Finally, it is worth mentioning that devices themselves can be configured as secure or non-secure, which will define if they are allowed to access secure memory regions when using Direct Memory Access (DMA) facilities. We have not yet studied the intricacies of the possible interactions between secure and non-secure partitions in such scenarios, so we limit devices to make non-secure memory accesses.

3.6. IPC Manager

Communication is central to a microkernel architecture. In our approach, it is based on the notion of ports, which are kernel objects that act as endpoints through which information is read from and sent to in the form of messages. Communication mechanisms are built around the capability-system, in order to promote a secure design and enforce the principle of least authority. Thus, as explained in Section 3.3, in order to perform an IPC operation over a port, a partition must own a capability referencing that same port, with the permissions for the needed operations set. For example, a given task may own a capability for the serial port peripheral. Whenever other partitions want to interact with the device, they would need to send a message to the owning task that would interpret that message as a request, act and reply accordingly. In this scenario, a port must exist for each partition. For each port, they should possess capabilities with the minimum read and write permissions set that ensure a correct communication progression.

Port operations may work in a synchronous or asynchronous style, and are further classified as blocking or non-blocking. Synchronous communication requires that at least one partition blocks waiting for another partition to perform the complementary operation, while, in asynchronous communication, both partitions perform non-blocking operations. Synchronous communication does not require message buffering inside the kernel, improving performance since it is achieved by copying data only once, directly between partition address spaces. On the other hand, asynchronous communication requires a double data copy: first from the sender’s address space to the kernel, and then from the kernel to the recipient’s address space. Although this provokes performance degradation, it enforces the system’s security by avoiding the asymmetric trust problem [43,44], where an untrustworthy partition may cause a server to be blocked indefinitely, preventing it from answering other partitions’ requests, resulting in possible DOS attacks. This could be solved by the use of timeouts; however, there is no theory to determine reasonable timeout values in non-trivial systems [28]. In asynchronous communication, since no partition blocks waiting for another one, there is no risk of that happening. These trade-offs between performance and security must be taken into account when designing this kind of system. Despite our focus on security, we also want to offer the flexibility provided by synchronous communication, which enables fast RPC semantics for efficient service provision. As such, the

μ

RTZVisor provides port operations for both scenarios, combining synchronous operations with the scheduling infrastructure, explained in Section 3.7.

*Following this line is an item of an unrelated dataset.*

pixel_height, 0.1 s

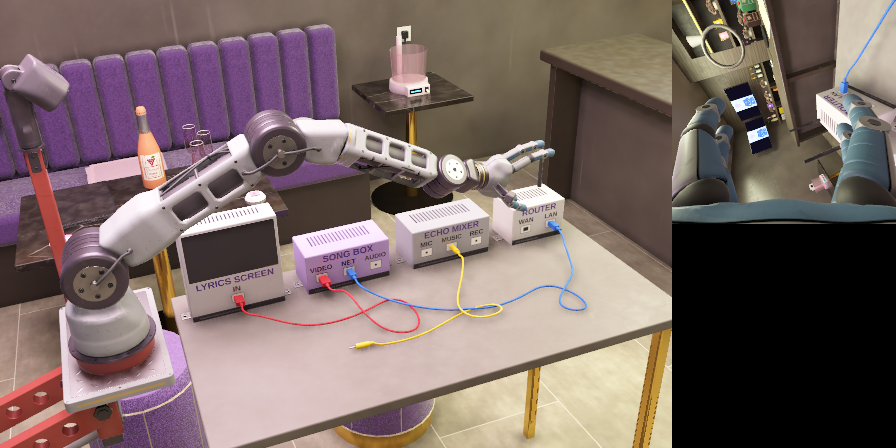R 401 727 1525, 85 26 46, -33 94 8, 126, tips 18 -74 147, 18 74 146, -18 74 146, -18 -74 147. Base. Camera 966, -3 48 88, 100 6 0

The most elemental port operations are Send and Receive, where the former is never blocking, but the latter may be. Other operations are composed as a sequence of these elemental operations, in addition to other services provided by the scheduler, for time-slice donation, or by the capability manager for one-time capability propagation.

Table 1 summarizes all IPC primitives over available ports. As shown in the table, there are two kinds of receive operations—one blocking and the other non-blocking. In the first case, the partition will stall and wait for a complementary send operation to happen on the respective port to resume its execution. The second one will check for messages in the port’s message buffer, and return one in first-in, first-out (FIFO) arrival order if available, or an error value if the port is empty.

If the Send operation follows a Receive that is blocking, it will happen in a synchronous style, i.e., that copy will be sent directly to the recipient’s address space. Otherwise, the communication will be asynchronous, which means that a message will be pushed into the port’s message buffer.

Both SendReceive operations will perform an elemental send followed by an elemental receive. In addition, they rely on services from the capability manager to grant a capability to the recipient partition. The capability may be granted permanently, like in a grant operation performed by the capability manager, or may be erased after being used once, dubbed reply-capabilities. When performing an operation with the -Donate suffix, the partition is donating its execution time-slice to the recipient partition, and it blocks its execution until receiving a response message from that same partition. More details about the donation process will be given in Section 3.7.

When a given partition asynchronously sends a message, the recipient partition may receive an event to notify it about the message arrival. Events are asynchronous notifications that alter the partition’s execution flow. For the secure tasks’ partitions, they are analogous to Unix signals and are implemented by the partition manager described in Section 3.2. For guest partitions, they resemble a normal interrupt, to not break the illusion provided by the virtual machine. In addition, it would be extremely difficult to implement them as signals, given that the hypervisor is OS-agnostic and has no detailed knowledge about the internals of the guest. Hence, services from the interrupt manager (Section 3.8) are used to inject a virtual interrupt in the virtual machine. To receive events, guests must configure and enable the specified interrupt in their virtual Generic Interrupt Controller (GIC). In this way, events are delivered in a model closer to the VM abstraction, and OS agnosticism is maintained. Partitions interact with the event infrastructure through a kernel object called event gate. To receive events, partitions must configure the event gate and associate it with ports that will trigger an event upon message arrival. To lower implementation complexity, each partition is assigned a single event gate, which will handle events for all ports in a queued fashion. In addition, a capability with static permissions is assigned to each partition for its event gate at system’s initialization. The aforementioned permissions encompass only the Configure and Finish operations. The configure operation allows partitions to enable events, and also to specify the memory address of a data structure where event-related data will be written to upon event delivery, and that should be read by the owning partition to contextualize the event.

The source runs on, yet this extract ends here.